Wondering why he had felt the need to interfere, Raskolnikov feels wretched. His thoughts go to the awful things that happen to so many girls every year, knowing there is a certain percentage of them who will have such a fate as this young girl--or worse. It is easy to think of percentages, but he wonders how he would feel if Dounia were abused.

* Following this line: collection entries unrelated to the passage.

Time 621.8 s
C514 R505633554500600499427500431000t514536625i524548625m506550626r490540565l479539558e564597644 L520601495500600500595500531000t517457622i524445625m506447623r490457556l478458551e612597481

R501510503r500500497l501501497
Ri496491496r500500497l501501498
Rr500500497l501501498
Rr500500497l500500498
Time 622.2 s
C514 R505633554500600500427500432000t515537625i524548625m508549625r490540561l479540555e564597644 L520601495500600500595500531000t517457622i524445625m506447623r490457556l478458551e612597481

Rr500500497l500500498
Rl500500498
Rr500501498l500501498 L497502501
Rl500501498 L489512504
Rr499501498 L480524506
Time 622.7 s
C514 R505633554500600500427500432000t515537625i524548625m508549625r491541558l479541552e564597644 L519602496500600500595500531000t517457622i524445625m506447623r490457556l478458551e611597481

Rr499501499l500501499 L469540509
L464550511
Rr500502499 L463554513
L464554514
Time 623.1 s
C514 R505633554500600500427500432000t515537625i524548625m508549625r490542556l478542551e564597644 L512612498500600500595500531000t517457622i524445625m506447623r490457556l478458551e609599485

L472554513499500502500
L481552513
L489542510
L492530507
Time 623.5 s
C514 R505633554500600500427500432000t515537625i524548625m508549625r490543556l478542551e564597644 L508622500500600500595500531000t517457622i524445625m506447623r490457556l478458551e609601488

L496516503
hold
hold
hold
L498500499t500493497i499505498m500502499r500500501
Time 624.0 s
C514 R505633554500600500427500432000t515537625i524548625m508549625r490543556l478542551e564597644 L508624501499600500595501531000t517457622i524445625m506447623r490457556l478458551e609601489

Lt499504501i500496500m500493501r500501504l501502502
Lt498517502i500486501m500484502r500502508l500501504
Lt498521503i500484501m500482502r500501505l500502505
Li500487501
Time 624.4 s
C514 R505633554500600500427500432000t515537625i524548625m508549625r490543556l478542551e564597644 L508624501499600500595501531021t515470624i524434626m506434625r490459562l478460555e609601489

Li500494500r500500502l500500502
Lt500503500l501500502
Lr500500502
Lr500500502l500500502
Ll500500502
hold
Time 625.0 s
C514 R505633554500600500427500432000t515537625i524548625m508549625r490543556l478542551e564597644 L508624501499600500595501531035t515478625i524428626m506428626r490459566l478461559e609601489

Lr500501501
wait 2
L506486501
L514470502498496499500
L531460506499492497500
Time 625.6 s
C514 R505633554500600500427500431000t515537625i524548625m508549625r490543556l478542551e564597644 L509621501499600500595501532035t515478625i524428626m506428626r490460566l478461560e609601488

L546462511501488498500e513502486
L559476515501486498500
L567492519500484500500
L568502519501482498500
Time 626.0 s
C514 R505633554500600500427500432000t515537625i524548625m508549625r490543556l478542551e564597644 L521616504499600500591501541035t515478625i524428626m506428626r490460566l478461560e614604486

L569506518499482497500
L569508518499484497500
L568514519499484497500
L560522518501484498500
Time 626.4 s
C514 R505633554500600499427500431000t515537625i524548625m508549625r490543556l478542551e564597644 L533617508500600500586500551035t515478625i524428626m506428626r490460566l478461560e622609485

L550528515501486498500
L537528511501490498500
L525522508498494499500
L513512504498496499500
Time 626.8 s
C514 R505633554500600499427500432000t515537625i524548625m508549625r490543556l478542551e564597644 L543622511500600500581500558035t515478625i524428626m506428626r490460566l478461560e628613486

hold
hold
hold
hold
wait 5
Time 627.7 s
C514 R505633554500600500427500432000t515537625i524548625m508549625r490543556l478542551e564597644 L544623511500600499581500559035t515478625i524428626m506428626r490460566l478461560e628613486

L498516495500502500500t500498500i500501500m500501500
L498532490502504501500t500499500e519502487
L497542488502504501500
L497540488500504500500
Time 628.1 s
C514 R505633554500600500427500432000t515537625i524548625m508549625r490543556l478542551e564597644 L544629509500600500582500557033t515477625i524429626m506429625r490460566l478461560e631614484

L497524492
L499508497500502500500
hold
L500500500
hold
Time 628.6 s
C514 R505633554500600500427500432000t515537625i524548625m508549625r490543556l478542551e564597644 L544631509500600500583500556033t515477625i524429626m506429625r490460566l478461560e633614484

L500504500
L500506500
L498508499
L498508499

Raskolnikov finally remembers he was going to see Razumihin, one of his university comrades. It is surprising that Raskolnikov has any friends, for he is consistently aloof and distant, uninvolved in any activities; his colleagues respect his work ethic but do not like his haughty demeanor. Razumihin is the kind of fellow everyone likes, simple and unassuming. He is an outrageous character, possessing prodigious strength and often carrying pranks too far. Within his character, however, lies great dignity; he is poor but makes his way by his own hard work. Razumihin also has had to drop out of school temporarily, but he is saving to go back to his studies. Raskolnikov does not even know his address. Several months ago, Raskolnikov saw Razumihin on the street and, embarrassed, tried to avoid him; his friend did see him but politely refrained from speaking to him.